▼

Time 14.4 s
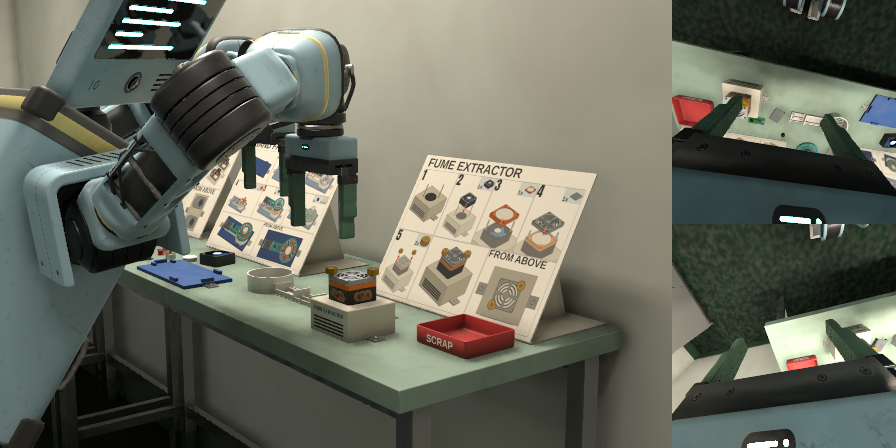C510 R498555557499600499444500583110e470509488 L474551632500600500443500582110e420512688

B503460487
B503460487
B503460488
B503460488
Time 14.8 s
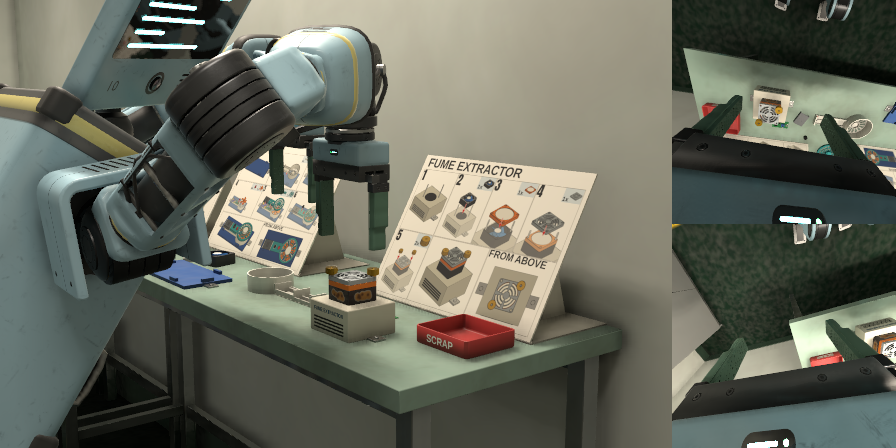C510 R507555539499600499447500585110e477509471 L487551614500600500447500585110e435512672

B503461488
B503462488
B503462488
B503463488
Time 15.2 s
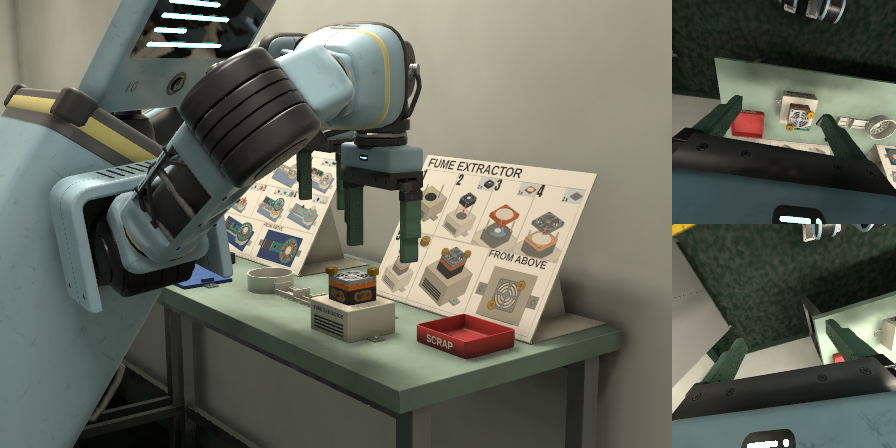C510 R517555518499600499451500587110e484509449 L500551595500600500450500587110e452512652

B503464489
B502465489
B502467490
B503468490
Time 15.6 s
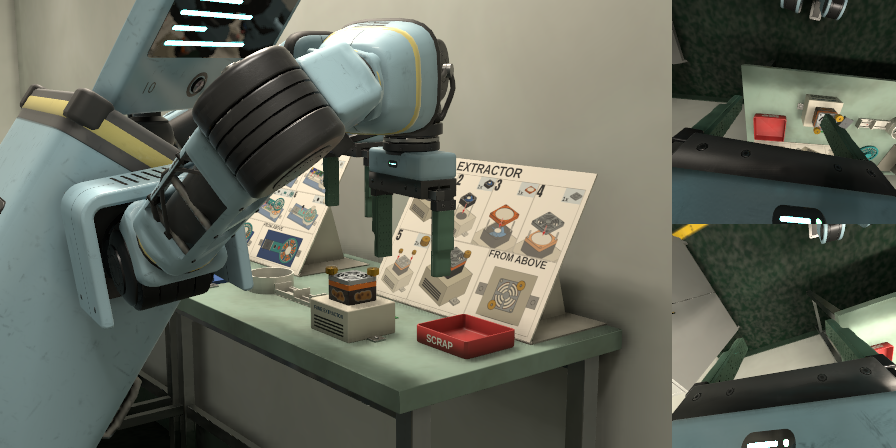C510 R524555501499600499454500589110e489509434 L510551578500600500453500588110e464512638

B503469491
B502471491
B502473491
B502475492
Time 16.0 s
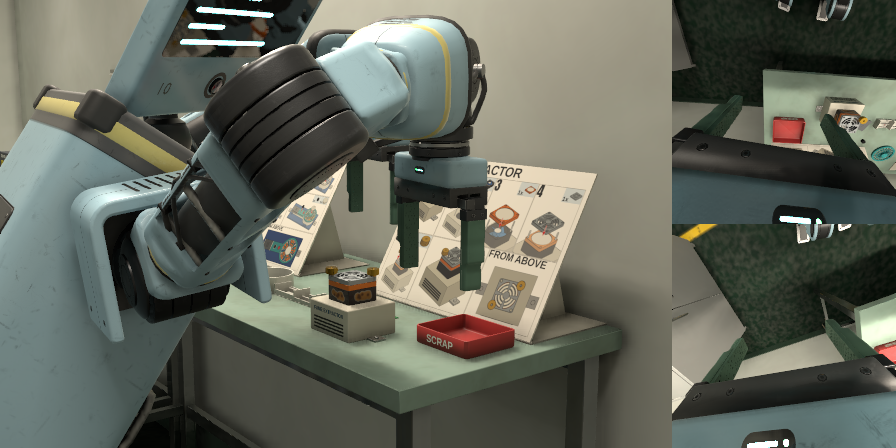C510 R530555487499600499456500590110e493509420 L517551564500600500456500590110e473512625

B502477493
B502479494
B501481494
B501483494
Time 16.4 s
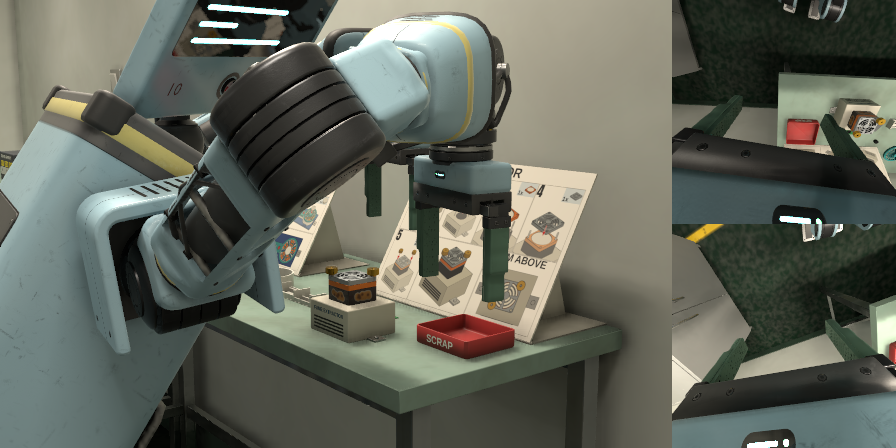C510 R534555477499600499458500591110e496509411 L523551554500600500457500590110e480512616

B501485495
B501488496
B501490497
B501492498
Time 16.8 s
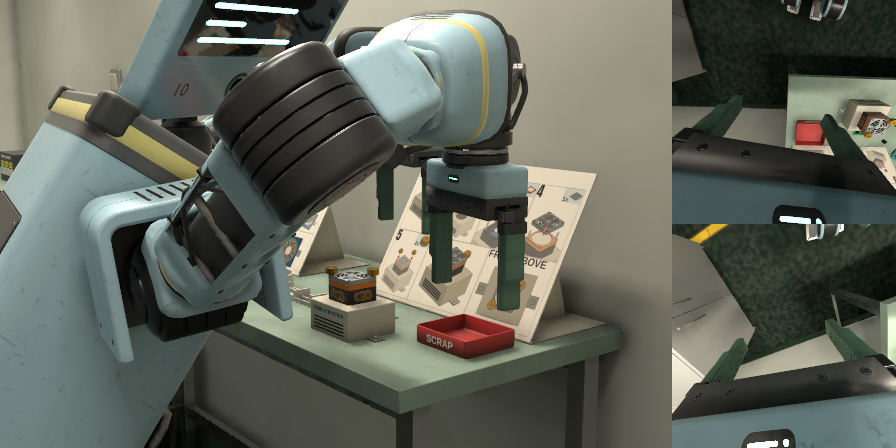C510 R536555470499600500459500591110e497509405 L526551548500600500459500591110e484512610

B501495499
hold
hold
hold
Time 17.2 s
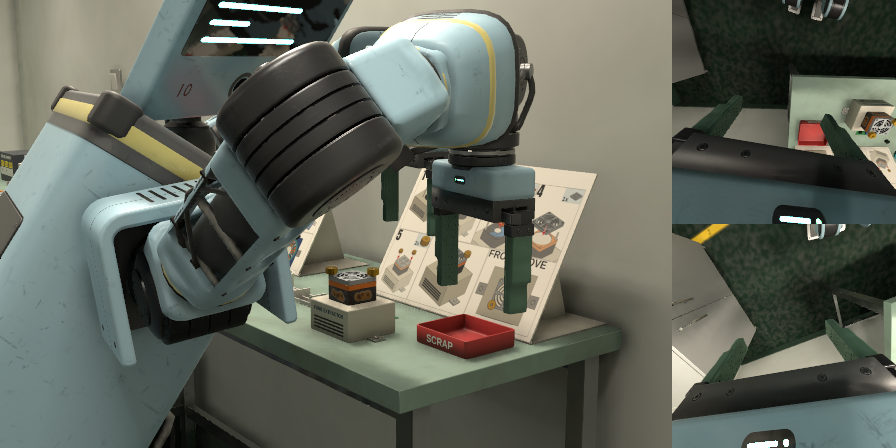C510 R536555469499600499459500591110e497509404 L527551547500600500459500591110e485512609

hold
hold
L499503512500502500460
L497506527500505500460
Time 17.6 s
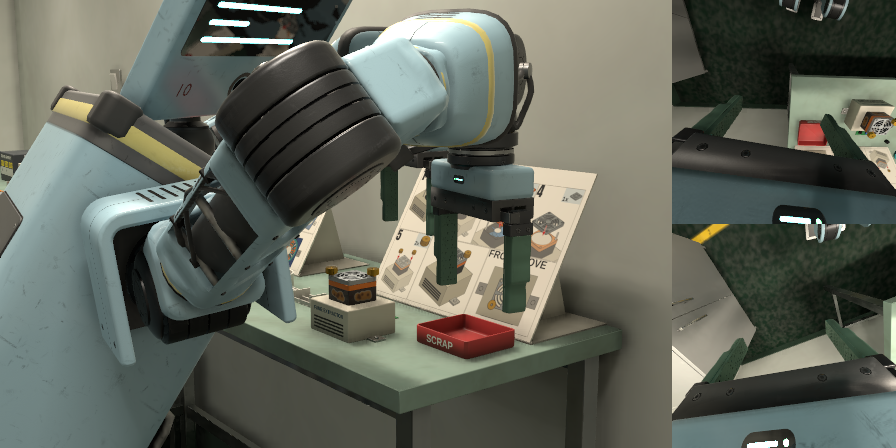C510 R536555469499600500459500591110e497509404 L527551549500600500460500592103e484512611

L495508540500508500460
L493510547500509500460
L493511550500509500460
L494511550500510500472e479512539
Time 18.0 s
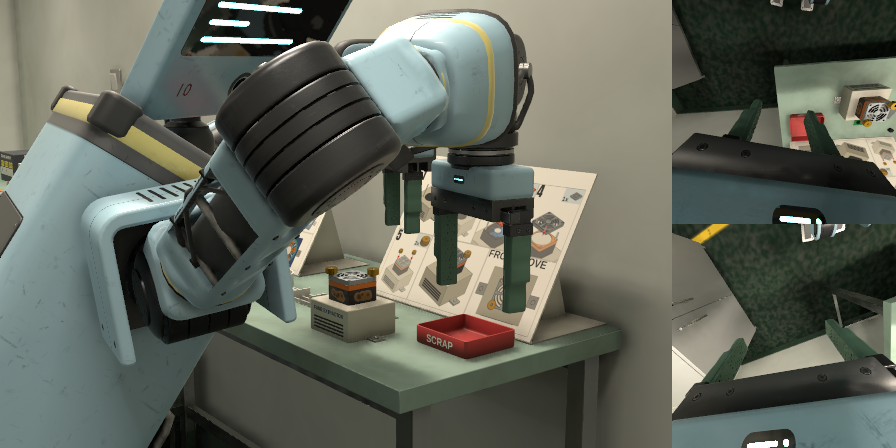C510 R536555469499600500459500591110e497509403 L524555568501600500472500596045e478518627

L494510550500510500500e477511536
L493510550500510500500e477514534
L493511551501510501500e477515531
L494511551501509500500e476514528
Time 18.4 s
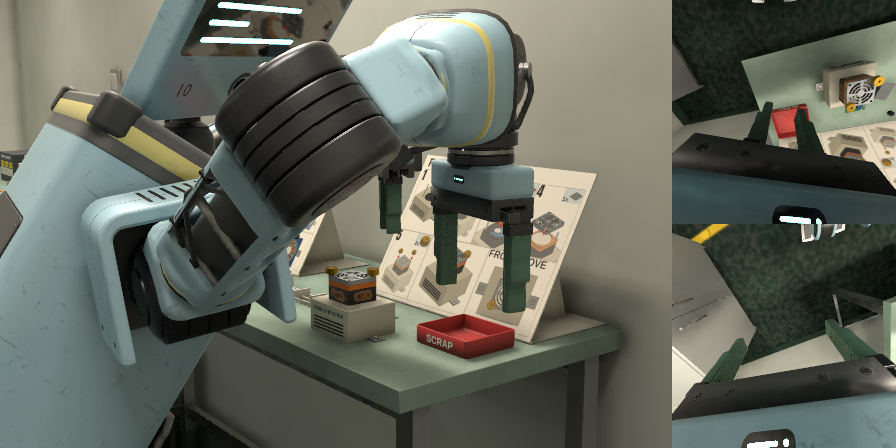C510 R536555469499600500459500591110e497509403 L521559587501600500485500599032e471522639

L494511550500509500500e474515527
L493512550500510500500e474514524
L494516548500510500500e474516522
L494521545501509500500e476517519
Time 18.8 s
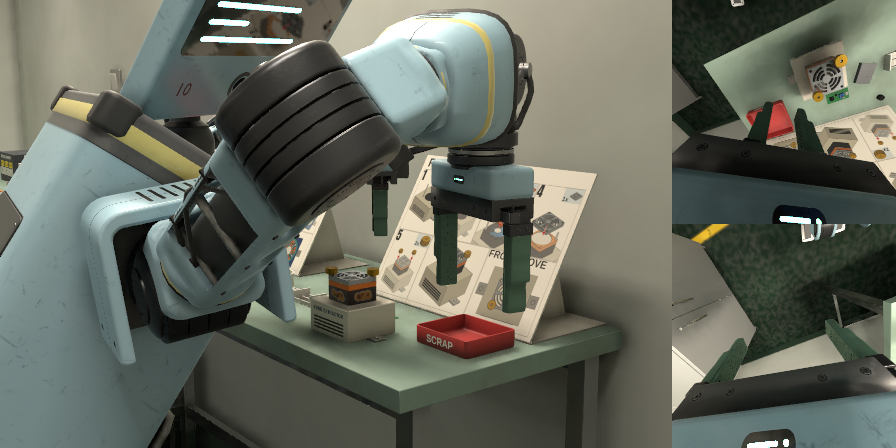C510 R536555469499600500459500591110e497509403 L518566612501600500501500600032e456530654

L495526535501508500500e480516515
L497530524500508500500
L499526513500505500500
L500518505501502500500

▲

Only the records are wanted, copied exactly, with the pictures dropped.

Time 14.4 s
C510 R498555557499600499444500583110e470509488 L474551632500600500443500582110e420512688

B503460487
B503460487
B503460488
B503460488
Time 14.8 s
C510 R507555539499600499447500585110e477509471 L487551614500600500447500585110e435512672

B503461488
B503462488
B503462488
B503463488
Time 15.2 s
C510 R517555518499600499451500587110e484509449 L500551595500600500450500587110e452512652

B503464489
B502465489
B502467490
B503468490
Time 15.6 s
C510 R524555501499600499454500589110e489509434 L510551578500600500453500588110e464512638

B503469491
B502471491
B502473491
B502475492
Time 16.0 s
C510 R530555487499600499456500590110e493509420 L517551564500600500456500590110e473512625

B502477493
B502479494
B501481494
B501483494
Time 16.4 s
C510 R534555477499600499458500591110e496509411 L523551554500600500457500590110e480512616

B501485495
B501488496
B501490497
B501492498
Time 16.8 s
C510 R536555470499600500459500591110e497509405 L526551548500600500459500591110e484512610

B501495499
hold
hold
hold
Time 17.2 s
C510 R536555469499600499459500591110e497509404 L527551547500600500459500591110e485512609

hold
hold
L499503512500502500460
L497506527500505500460
Time 17.6 s
C510 R536555469499600500459500591110e497509404 L527551549500600500460500592103e484512611

L495508540500508500460
L493510547500509500460
L493511550500509500460
L494511550500510500472e479512539
Time 18.0 s
C510 R536555469499600500459500591110e497509403 L524555568501600500472500596045e478518627

L494510550500510500500e477511536
L493510550500510500500e477514534
L493511551501510501500e477515531
L494511551501509500500e476514528
Time 18.4 s
C510 R536555469499600500459500591110e497509403 L521559587501600500485500599032e471522639

L494511550500509500500e474515527
L493512550500510500500e474514524
L494516548500510500500e474516522
L494521545501509500500e476517519
Time 18.8 s
C510 R536555469499600500459500591110e497509403 L518566612501600500501500600032e456530654

L495526535501508500500e480516515
L497530524500508500500
L499526513500505500500
L500518505501502500500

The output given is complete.